Подошёл Иван к продушине.

   — Благослови, батюшка... Житие, какое ты писал в Угреше, Лука Лаврентьевич нашёл. У него, у Луки Лаврентьевича, столбцы хранятся.

   — Слава Богу! Благословляю тебя, Иван. Возьми-ка деньги. Вам в миру жить. Брата не оставляй.

   — Благослови, батюшка! — подошёл Прокопий.

   — Благословляю. Как со мной царь обойдётся, не ведаю. Никона в Ферапонтов монастырь услал, а меня, должно быть, в Пустозерске уморят. Они ведь на глазах убивать стыдятся — праведники! — тайком душат... Вы потом к матери ступайте. Храните старость её. Сестёр замуж выдайте, Афоню научите грамоте. Ну, с Богом! Как бы глазастые вас не углядели, а рукастые не сцапали. Служите Господу с веселием, идите пред лице Его с восклицанием!

И было видно сыновьям, как ласковы, как строги, как горестны очи непокорного земным владыкам их родимого, их любимого батюшки.

2


Вот уже третий час ждал великий посол Московского царства, щацкий наместник, окольничий Афанасий Лаврентьевич Ордин-Нащокин великого комиссара Речи Посполитой жмудского старосту Юрия Глебовича.

Писари, всяческая прислуга были на месте, прибыла охрана польских комиссаров, вестовые.

Русские послы терпеливо сидели за своими столами, даже не беседуя друг с другом.

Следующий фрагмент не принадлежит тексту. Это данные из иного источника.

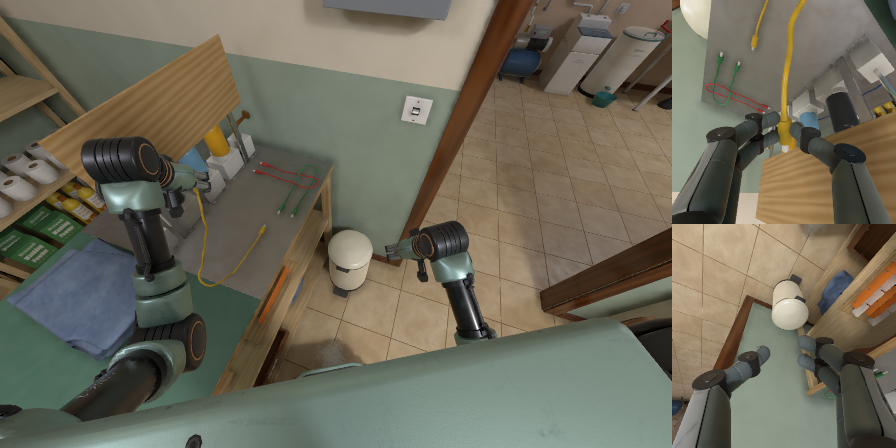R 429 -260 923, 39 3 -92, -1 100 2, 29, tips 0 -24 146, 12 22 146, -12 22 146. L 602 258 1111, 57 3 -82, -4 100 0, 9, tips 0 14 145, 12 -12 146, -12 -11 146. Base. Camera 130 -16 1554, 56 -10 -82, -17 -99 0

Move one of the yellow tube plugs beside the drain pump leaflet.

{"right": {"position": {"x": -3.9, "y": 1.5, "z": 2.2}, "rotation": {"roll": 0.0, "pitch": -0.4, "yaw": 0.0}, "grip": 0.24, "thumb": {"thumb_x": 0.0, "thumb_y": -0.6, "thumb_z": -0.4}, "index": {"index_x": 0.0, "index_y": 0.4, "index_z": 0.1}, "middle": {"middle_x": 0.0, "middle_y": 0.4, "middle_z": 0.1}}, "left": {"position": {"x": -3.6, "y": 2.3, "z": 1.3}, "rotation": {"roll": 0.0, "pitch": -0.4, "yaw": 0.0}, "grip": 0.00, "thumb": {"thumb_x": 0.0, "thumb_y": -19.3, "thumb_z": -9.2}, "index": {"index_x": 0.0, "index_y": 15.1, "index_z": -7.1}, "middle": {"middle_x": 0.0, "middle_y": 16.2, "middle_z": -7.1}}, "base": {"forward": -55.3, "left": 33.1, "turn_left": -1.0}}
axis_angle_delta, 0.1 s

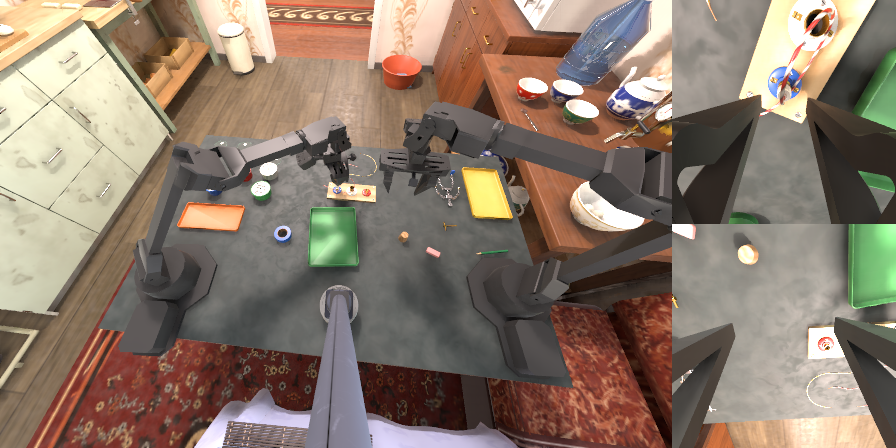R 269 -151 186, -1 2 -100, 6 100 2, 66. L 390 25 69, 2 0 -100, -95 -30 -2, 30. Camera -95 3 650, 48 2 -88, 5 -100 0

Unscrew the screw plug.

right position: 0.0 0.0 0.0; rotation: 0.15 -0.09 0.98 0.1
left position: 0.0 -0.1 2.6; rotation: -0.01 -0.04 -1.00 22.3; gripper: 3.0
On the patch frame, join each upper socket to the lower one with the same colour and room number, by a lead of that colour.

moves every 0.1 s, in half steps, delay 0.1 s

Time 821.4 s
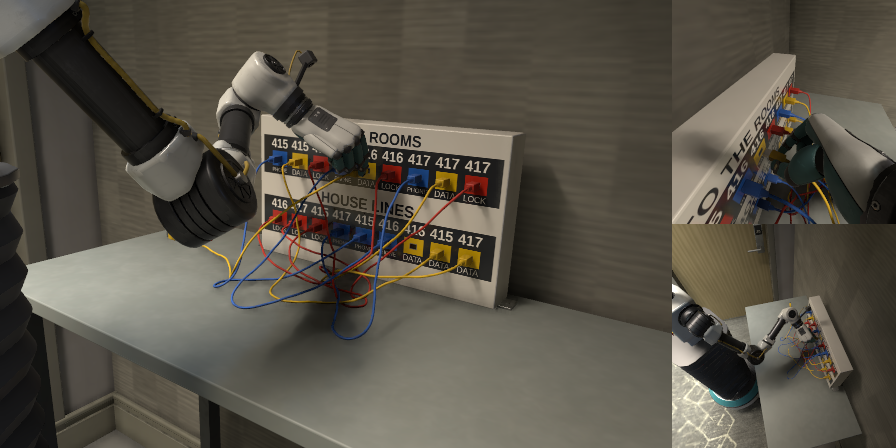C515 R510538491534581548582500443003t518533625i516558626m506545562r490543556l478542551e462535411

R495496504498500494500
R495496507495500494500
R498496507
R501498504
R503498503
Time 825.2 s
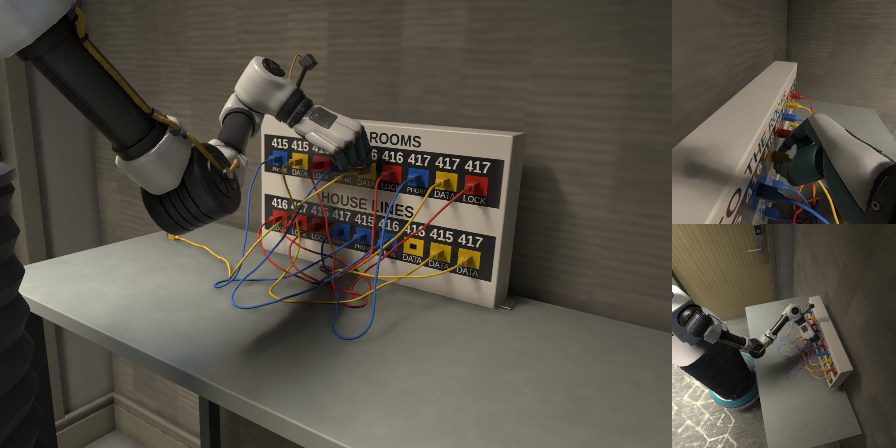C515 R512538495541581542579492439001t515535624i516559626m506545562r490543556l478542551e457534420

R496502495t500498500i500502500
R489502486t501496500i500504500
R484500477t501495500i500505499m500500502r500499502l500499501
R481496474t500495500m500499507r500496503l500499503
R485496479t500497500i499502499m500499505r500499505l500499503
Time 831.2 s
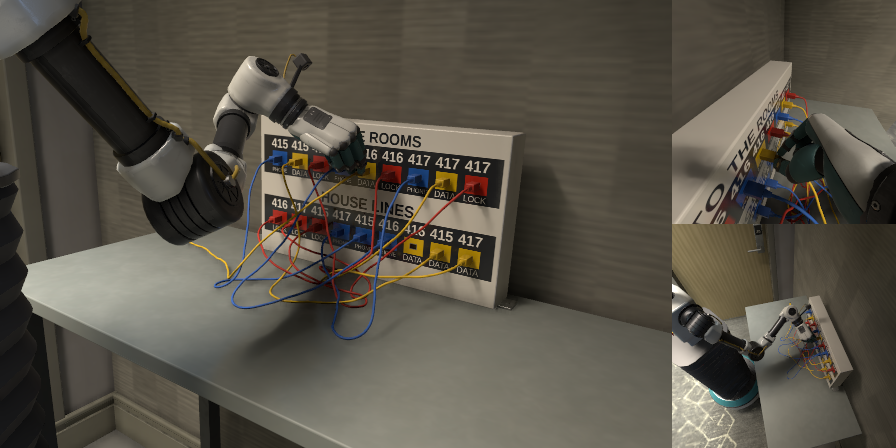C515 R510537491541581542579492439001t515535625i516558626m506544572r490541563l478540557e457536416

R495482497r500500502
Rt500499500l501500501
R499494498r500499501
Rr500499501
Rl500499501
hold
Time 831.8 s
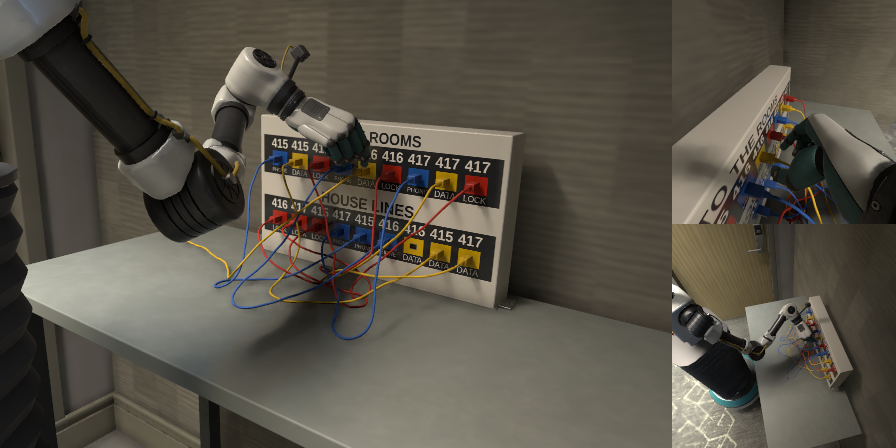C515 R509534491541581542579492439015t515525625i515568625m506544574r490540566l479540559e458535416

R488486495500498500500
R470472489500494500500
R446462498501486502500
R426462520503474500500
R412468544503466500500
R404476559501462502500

Наконец комиссары изволили прибыть.

Глебович, войдя в палату для переговоров, поздоровался как ни в чём не бывало. Ордин-Нащокин ответил дружелюбно, ласково, не приметив оскорбительной небрежности поляков. Предложил:

   — Рассмотрим сегодня статьи восемнадцатую и девятнадцатую об отношении наших государств с Турцией и Крымом.

Глебович не ответил, подозвал к себе начальника охраны:

   — Полковник! Ваши жолнеры и гусары в полном составе должны сегодня покинуть Андрусово.

Сказано было громко, вызывающе.

   — Да, господа послы! — обратился Глебович к русским. — Нет никакого смысла обсуждать статьи о Турции, о Крыме, ибо татары — наши самые верные союзники.

   — Я думаю, — возразил Ордин-Нащокин, — дружба московского царя и короля Речи Посполитой предполагает союз от нашествий турок и крымцев. Наш камень преткновения — Киев, но мы просим его не на веки вечные, на пять лет.

   — А Динабург?

   — На всё время перемирия.

   — Я получил указ сейма, — объявил Глебович, — нам, комиссарам, разрешено уступить Смоленское и Северское воеводства. Земли за Днепром, на переяславской стороне, которые теперь заняты польскими хоругвями, отходят на имя короля. Запорожья нам уступить тоже никак нельзя. Мы собираемся пресечь казачью вольницу в Сечи. Киев вы должны вернуть безотлагательно, а также и Динабург со всеми землями. Они собственность польской короны.